Carter’s Blue were one of the few varieties to bloom after grafting. Small growth this year. Otherwise nothing to note.

Good Apple Info Difficulty Rating:

Medium. Limited info, suspected good disease resistance.

Tree Habit:

vigorous, productive tree.

Apple Color:

green or greenish yellow washed with dull red with prominent darker red or purplish broken stripes, covered with a heavy bluish bloom; dots numerous, prominent, white.

Size:

Medium to large, roundish to slightly oblate.

Flavor:

Mild subacid – Flesh is white, crisp and juicy and very fragrant. Rose-water flavor.

Bloom:

Start Main season

Ripe:

late September

History:

Colonel Carter of Mount Meigs Depot, near Montgomery, Alabama, originated this apple in the 1840s.
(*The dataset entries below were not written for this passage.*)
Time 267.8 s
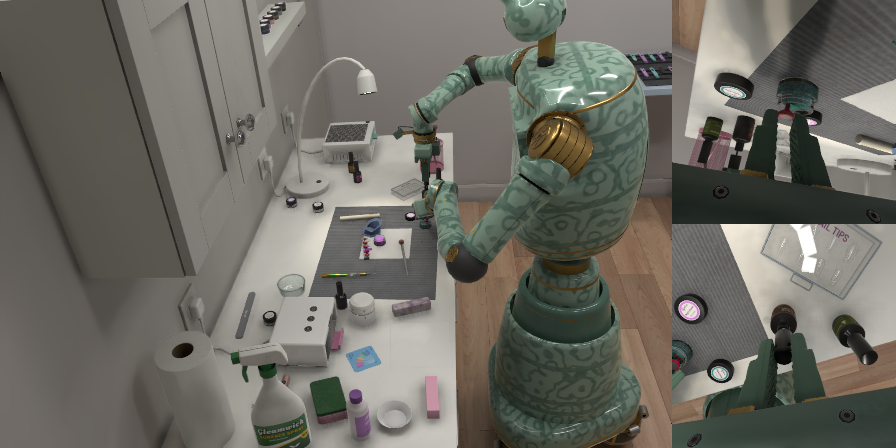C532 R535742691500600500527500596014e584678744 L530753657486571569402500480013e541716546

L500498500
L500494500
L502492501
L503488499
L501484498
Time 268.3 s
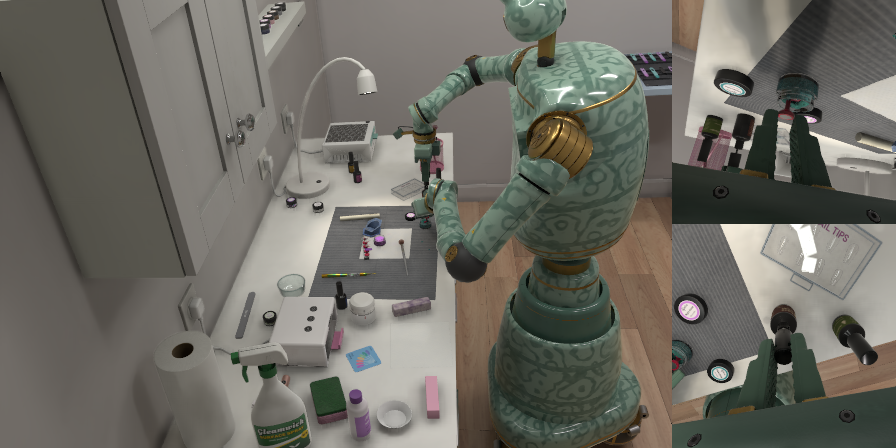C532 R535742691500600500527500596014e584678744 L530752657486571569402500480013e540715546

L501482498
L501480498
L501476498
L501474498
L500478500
Carter’s Blue was grown widely in the South as a high-flavored apple borne on a vigorous, productive tree.  For many years this fine southern apple was extinct in the United States. Thanks to information from Theodore See of Corvallis, Oregon, a tree of Carter’s Blue was located in the National Fruit Trust in Kent, England. Scions of Carter’s Blue and two other southern apples were imported from England to this country, and the trees are now available..

Storage:

Does not store.

Uses:

Fresh Eating.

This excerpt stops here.